Figure 1.

RNA-sequencing based assessment of immune-oncological actionable targets depicted in Figure 4. Expression height in malignant plasma cells from MGUS-, asymptomatic (AMM), symptomatic (MM) and relapsed myeloma patients (MMR) in comparison to normal bone marrow plasma cells (BMPC), memory B-cells (MBC), proliferating plasmablasts (PPC) and human myeloma cell lines (HMCL). Targets can be divided in those expressed in all normal and (almost all, >99%) malignant plasma cells (n=10; CD38, SLAMF7 (CS1), BCMA, GPRC5D, FCRH5, TACI, CD74, CD44, CD37 and CD79B), those constitutively expressed in all normal plasma cells with expression lost in a subfraction of malignant plasma cells (n=4; BAFF-R [81.3%], CD19 [57.9%], CD20 [82.8%], CD22 [28.4%]), and targets aberrantly expressed in malignant plasma cells, i.e., not expressed in BMPC, (n=3; NY-ESO1/2 [12%], MUC1 [12.7%], CD30 [4.9%]).
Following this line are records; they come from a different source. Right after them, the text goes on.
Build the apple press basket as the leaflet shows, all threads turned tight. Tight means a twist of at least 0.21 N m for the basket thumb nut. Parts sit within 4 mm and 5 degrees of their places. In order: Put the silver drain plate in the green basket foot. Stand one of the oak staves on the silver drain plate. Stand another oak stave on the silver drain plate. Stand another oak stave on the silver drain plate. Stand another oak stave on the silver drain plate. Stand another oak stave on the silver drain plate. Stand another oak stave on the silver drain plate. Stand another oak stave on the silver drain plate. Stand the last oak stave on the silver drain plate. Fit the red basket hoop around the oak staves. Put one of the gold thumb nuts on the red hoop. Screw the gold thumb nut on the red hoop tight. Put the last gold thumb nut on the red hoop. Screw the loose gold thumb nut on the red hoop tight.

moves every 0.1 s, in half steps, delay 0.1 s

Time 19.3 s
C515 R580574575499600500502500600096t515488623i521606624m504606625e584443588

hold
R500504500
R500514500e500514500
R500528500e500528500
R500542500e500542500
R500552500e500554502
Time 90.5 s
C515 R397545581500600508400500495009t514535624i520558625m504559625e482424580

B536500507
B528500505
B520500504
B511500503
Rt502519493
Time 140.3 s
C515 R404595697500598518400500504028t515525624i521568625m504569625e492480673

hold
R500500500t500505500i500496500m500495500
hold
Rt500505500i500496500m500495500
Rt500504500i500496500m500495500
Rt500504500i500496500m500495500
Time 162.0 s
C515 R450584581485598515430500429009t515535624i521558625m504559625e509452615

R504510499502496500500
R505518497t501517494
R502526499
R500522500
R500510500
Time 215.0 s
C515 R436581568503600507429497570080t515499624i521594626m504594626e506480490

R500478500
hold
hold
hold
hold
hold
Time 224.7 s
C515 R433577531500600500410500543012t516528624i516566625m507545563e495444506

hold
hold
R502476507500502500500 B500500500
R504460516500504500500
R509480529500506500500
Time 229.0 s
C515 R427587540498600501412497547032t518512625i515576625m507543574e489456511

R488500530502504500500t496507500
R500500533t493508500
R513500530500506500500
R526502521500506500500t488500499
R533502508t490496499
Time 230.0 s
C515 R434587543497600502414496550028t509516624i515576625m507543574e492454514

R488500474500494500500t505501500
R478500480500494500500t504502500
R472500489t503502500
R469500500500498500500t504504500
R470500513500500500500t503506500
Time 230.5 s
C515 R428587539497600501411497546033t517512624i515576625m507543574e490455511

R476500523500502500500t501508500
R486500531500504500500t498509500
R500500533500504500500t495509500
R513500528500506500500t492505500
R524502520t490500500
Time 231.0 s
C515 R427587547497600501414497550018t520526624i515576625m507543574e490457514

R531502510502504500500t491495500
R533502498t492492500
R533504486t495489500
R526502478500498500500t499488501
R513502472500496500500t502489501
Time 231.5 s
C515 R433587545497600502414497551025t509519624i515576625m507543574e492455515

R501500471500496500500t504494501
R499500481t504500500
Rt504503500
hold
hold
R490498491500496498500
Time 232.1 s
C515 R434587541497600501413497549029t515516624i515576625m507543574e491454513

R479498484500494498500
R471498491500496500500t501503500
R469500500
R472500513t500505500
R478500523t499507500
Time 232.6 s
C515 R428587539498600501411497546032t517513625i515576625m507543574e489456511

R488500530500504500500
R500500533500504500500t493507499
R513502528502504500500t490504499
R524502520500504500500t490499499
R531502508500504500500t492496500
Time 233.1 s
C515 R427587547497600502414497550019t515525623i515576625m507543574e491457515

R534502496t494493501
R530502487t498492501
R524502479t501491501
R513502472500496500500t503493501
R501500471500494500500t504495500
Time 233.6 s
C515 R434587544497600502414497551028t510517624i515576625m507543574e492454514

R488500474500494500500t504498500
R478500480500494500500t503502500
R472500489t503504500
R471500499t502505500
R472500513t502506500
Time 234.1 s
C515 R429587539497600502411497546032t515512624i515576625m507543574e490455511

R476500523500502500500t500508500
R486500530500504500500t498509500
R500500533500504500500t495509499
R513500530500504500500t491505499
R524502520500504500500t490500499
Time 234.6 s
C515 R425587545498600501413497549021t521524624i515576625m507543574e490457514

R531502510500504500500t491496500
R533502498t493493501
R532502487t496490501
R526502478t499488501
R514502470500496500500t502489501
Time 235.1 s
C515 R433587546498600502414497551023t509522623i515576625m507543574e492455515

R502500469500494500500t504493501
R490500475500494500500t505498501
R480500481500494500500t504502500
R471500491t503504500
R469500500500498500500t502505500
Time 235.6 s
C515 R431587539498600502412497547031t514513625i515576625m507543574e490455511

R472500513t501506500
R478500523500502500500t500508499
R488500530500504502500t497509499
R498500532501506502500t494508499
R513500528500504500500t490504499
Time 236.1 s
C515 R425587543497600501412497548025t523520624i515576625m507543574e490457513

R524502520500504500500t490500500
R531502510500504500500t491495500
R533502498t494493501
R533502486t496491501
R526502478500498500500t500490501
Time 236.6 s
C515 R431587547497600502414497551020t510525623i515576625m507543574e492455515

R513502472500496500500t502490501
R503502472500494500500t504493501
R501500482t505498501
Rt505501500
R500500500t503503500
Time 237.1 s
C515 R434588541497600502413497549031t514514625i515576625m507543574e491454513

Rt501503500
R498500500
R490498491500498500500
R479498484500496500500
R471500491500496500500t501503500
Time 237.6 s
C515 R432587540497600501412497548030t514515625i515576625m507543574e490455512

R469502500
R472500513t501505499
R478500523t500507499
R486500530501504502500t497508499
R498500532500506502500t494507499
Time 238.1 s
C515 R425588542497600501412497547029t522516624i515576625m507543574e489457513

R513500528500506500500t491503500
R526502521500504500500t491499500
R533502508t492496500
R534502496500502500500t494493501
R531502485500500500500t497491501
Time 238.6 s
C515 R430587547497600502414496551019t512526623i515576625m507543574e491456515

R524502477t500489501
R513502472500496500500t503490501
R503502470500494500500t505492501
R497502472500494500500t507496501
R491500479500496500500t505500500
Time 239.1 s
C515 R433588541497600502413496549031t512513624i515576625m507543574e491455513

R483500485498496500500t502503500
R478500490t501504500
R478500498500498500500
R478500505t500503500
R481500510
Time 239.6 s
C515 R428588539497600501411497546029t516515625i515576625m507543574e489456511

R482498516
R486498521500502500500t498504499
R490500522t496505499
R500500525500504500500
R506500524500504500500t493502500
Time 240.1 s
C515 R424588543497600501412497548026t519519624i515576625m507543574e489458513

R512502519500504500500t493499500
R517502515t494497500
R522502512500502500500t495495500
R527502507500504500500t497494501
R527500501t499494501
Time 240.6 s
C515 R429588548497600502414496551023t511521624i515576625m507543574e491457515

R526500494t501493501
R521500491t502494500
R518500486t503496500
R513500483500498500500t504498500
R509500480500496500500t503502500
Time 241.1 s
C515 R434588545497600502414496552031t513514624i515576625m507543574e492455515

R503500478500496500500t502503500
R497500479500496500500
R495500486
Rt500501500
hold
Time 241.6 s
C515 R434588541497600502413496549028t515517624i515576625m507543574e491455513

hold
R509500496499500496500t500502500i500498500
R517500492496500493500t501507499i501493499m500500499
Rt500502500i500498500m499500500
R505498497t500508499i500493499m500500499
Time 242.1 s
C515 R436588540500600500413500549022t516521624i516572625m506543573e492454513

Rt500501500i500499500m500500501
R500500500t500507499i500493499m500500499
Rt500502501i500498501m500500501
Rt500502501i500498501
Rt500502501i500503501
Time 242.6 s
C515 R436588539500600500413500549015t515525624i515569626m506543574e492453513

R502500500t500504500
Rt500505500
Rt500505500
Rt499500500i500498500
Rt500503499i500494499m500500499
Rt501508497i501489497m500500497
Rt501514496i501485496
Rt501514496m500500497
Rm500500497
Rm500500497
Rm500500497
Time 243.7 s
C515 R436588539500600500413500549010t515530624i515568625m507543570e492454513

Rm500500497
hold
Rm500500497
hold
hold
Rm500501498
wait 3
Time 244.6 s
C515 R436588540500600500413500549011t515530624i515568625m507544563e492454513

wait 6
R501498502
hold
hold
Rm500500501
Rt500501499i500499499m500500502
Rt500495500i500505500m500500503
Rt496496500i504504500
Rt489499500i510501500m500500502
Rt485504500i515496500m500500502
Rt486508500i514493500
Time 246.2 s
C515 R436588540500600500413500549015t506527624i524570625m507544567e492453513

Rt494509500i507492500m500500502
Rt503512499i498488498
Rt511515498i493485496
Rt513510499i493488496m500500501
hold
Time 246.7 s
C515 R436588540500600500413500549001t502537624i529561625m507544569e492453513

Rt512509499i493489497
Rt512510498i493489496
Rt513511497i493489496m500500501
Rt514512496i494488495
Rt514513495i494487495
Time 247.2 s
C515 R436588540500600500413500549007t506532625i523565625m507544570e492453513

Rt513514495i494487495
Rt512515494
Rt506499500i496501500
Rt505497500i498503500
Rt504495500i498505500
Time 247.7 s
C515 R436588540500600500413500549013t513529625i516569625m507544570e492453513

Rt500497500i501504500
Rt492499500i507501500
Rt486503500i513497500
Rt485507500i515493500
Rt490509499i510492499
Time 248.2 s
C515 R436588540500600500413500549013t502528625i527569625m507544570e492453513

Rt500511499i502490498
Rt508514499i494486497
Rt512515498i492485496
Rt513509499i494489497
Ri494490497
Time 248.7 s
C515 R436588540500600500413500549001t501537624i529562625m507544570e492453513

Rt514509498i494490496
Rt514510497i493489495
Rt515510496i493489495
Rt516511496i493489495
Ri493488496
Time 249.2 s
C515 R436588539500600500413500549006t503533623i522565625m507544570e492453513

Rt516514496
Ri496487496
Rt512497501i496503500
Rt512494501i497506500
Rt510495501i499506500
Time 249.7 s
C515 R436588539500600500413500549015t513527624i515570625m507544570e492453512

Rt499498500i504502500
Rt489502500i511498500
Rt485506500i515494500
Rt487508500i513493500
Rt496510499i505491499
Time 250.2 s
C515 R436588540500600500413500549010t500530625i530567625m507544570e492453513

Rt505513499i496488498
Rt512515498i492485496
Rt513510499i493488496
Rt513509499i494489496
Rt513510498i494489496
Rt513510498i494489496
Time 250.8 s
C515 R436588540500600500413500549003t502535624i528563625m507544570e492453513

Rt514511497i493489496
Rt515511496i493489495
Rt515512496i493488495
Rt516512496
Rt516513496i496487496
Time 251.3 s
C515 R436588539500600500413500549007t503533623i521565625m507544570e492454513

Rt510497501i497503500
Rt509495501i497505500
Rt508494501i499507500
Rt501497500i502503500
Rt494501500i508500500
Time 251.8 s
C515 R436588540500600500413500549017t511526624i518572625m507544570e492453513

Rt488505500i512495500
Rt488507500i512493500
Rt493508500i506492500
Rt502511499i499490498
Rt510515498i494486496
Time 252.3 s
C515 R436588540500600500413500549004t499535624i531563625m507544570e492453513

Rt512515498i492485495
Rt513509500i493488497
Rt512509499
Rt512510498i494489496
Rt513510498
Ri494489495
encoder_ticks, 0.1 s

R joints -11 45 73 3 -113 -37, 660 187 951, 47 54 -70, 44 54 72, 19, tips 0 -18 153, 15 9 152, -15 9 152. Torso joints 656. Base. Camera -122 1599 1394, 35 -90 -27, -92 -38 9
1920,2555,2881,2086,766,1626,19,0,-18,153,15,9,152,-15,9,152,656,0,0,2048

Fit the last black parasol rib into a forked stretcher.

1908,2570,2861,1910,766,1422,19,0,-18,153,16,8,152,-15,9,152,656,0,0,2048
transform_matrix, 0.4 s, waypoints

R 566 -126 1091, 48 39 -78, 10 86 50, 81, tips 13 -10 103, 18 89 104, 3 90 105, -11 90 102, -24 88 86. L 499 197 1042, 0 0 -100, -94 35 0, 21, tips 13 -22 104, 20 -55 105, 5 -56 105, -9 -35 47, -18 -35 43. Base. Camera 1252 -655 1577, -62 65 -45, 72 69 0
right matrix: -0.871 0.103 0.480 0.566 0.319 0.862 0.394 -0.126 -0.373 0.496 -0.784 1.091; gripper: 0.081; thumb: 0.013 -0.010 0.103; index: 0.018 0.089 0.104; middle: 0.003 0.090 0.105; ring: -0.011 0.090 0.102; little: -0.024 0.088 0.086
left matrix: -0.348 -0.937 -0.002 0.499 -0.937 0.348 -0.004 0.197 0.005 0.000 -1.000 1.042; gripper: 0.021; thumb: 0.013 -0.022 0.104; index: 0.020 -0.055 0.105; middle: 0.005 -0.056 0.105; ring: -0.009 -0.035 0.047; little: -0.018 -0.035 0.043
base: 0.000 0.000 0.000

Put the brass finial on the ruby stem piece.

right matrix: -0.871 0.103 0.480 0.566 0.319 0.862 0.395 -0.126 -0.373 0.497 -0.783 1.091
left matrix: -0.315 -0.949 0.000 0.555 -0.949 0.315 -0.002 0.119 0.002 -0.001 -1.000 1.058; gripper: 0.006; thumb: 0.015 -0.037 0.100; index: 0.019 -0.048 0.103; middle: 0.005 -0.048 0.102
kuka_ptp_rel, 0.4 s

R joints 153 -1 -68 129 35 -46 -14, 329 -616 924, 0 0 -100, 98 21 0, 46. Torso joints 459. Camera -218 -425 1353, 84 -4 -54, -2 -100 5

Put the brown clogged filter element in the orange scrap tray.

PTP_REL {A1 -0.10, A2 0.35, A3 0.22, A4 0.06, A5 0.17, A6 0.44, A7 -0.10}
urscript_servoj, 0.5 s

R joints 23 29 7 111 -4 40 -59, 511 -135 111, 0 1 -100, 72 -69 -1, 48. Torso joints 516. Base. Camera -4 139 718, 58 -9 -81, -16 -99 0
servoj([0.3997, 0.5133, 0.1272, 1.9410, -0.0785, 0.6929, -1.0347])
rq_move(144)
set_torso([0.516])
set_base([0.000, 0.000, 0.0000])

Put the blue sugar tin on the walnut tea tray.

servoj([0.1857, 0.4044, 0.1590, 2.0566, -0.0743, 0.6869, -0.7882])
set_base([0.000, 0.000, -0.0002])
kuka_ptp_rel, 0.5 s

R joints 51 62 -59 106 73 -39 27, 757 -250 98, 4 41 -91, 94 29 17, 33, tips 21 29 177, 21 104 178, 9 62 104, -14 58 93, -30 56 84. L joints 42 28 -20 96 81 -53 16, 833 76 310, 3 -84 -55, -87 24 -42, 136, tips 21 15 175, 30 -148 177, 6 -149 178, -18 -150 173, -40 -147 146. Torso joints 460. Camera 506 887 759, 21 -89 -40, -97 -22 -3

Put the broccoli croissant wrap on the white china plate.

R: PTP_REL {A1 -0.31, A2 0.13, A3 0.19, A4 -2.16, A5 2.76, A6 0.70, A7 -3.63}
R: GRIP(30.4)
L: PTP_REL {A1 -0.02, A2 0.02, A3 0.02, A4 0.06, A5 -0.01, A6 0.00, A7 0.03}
Some suggested targets are not expressed (CD1B) or at a very low level in normal and malignant plasma cells (CD25 [2.6%]). Black and grey color of data points and corresponding numbers indicate “presence” and “absence” of expression, respectively. See Table 2 for numerical depiction and details. “Present” expression by RNA-sequencing is defined as presence of at least one read count per million (CPM) per 1000 bp. Gene length is defined as median transcript length. Significant difference for higher (all other genes)- or lower expression (MUC1, NY-ESO1) of genes from MGUS to AMM to MM to MMR is assessed by Jonckheere-Terpstra Test (JHT). Exploratory P-values given. P-Values remaining significant after Benjamini-Hochberg adjustment for multiple testing are depicted in blue color. Note: part of expression data for BCMA and CD38 have previously been published (39, 58). For a comparison from AMM to MM to MMR, see Supplementary Figure S2.